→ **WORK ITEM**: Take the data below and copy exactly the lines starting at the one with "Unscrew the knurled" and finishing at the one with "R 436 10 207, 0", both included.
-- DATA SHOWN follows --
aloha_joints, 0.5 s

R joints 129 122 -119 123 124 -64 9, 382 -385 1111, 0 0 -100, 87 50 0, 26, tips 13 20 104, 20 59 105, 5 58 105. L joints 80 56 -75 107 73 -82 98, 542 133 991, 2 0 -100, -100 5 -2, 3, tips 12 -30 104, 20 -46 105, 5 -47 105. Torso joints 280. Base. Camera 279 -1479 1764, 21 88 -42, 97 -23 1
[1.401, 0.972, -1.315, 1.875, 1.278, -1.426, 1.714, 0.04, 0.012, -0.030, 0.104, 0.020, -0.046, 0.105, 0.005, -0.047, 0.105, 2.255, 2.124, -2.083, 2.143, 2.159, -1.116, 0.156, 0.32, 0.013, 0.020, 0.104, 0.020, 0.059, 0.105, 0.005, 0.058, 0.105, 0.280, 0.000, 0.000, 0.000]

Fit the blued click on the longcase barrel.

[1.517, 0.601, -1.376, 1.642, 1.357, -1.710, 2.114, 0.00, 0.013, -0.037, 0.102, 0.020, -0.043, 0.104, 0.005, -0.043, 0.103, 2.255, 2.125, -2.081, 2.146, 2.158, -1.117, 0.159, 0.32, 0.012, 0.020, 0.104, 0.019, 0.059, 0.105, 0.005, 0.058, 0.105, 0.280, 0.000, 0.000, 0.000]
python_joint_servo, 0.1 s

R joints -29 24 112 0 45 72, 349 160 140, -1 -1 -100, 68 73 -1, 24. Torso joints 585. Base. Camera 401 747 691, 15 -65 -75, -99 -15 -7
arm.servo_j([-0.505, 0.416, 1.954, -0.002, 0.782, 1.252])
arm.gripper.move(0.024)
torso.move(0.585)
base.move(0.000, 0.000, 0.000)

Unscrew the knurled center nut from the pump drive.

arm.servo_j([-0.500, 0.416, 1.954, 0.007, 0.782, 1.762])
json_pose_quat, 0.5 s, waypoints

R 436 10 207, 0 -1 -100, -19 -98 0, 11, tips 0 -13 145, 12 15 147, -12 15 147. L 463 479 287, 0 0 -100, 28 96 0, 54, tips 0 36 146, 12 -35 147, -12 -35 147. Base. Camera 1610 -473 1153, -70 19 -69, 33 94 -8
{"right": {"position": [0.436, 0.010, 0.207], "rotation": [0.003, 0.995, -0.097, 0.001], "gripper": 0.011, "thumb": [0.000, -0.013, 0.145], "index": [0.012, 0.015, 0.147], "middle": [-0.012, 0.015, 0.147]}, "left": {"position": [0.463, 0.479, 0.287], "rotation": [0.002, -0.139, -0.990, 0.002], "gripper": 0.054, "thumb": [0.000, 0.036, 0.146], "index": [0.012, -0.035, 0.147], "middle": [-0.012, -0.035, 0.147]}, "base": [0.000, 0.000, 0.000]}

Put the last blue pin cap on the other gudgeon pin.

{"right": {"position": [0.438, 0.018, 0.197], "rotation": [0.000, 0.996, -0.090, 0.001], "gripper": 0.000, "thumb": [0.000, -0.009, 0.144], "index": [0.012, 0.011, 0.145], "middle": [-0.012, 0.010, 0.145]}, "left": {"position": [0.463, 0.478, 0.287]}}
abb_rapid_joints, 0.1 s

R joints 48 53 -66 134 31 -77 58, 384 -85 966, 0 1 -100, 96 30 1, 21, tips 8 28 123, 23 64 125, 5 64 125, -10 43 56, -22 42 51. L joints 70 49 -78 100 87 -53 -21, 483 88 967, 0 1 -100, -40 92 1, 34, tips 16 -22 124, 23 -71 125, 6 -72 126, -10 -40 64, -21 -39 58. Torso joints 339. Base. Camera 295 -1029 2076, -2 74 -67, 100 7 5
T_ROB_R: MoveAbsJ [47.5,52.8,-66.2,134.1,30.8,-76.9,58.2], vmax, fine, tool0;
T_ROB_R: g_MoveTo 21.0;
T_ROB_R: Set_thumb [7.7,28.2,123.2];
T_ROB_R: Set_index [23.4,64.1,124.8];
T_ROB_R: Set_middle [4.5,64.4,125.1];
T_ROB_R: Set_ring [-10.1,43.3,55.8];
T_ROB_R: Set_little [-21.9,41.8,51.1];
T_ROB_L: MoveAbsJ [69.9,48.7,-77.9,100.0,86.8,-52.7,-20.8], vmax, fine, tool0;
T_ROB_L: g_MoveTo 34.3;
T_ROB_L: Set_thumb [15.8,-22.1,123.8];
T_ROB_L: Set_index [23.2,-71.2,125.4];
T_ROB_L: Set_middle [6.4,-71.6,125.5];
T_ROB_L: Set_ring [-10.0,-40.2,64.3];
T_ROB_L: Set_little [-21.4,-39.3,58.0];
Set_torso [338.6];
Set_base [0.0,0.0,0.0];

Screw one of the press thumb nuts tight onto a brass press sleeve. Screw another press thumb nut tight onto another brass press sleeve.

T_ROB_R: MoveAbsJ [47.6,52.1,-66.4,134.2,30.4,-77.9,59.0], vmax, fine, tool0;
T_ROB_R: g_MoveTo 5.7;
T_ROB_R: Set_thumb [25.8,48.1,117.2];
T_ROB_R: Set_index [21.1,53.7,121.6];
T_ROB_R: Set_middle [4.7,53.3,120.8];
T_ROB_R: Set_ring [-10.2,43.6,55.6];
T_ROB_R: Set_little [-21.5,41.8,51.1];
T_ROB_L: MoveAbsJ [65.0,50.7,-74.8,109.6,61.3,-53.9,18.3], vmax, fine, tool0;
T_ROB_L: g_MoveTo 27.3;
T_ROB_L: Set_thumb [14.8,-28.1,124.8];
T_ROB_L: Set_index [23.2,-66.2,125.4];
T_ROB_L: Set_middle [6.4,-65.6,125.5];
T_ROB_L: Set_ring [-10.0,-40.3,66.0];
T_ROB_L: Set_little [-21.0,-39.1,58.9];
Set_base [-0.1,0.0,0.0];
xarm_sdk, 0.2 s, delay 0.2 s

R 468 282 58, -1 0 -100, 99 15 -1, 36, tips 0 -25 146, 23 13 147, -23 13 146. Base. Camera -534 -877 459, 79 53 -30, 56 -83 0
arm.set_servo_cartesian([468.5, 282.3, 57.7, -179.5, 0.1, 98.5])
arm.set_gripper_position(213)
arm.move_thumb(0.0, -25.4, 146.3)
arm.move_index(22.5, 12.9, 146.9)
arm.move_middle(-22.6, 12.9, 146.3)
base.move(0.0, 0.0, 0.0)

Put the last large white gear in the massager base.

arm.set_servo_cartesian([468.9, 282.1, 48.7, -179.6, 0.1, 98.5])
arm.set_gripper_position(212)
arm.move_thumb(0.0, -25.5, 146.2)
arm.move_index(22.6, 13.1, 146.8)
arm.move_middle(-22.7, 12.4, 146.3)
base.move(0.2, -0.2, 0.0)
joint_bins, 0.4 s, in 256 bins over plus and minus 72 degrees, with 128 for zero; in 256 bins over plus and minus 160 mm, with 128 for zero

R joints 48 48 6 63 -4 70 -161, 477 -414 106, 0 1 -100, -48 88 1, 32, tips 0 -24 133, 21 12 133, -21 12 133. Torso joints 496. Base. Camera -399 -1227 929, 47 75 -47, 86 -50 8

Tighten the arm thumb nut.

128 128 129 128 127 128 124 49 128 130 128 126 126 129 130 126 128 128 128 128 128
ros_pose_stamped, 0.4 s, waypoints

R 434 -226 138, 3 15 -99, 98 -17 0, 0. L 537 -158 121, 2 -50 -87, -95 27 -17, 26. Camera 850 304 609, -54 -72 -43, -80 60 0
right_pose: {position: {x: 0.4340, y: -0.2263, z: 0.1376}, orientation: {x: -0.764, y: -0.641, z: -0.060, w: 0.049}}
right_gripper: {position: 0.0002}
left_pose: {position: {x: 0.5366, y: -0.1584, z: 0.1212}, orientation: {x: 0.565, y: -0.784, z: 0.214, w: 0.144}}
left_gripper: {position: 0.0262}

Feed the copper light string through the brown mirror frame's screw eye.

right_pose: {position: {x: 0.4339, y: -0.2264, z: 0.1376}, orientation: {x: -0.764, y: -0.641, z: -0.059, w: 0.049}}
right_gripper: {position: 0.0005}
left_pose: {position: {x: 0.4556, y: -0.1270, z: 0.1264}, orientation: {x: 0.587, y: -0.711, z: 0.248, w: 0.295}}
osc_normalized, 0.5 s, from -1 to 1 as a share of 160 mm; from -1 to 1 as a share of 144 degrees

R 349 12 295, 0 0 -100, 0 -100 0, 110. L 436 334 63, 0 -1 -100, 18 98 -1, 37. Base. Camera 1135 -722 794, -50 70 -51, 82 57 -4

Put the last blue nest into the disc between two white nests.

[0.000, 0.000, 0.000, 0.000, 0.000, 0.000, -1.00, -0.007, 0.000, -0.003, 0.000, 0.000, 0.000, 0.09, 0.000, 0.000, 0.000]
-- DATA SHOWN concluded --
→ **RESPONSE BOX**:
Unscrew the knurled center nut from the pump drive.

arm.servo_j([-0.500, 0.416, 1.954, 0.007, 0.782, 1.762])
json_pose_quat, 0.5 s, waypoints

R 436 10 207, 0 -1 -100, -19 -98 0, 11, tips 0 -13 145, 12 15 147, -12 15 147. L 463 479 287, 0 0 -100, 28 96 0, 54, tips 0 36 146, 12 -35 147, -12 -35 147. Base. Camera 1610 -473 1153, -70 19 -69, 33 94 -8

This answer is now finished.